I didn’t know how the “holy” things I was doing were actively hurting me. And they were actively, actively, actively hurting me.

How did I meet my husband? How did that all happen? It’s a story. But let me just say that me entering adulthood in the state I was in wasn’t good for me- specifically, regarding relationships with men, because I had very low expectations and felt desperate for any attention I received. I felt very disempowered. I felt like I had something wrong with me. I had low self esteem because of the life experiences I’d had that taught me to have low self esteem, while shifting blame for what I experienced onto needing to obey God harder. It was the only power I could find, or have hope of finding. It was the only option that came to mind. Pray more. Make myself more holy, more “different” from everyone else than I already was.
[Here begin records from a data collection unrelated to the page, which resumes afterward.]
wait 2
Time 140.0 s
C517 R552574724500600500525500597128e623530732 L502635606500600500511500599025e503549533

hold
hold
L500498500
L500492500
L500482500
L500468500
I thought that any efforts to try to be more attractive would be vain, self-centered, worldly. That any effort to be forward was “taking the role away from men that is theirs.” I thought that flirting was being a “slut.” I thought that I had to be an asexual princess in a tower, essentially, and hope that someone would find me, while I silently judged people who acted like they didn’t go to my church.

😭

The Bible verses and teachings I relied on, and the way that I applied them, along with the influence of church and family, actively harmed me. They kept me from taking responsibility for what I could have controlled– but I thought most of those things would be sinful- and then influenced me towards doing the same unhelpful things, even more.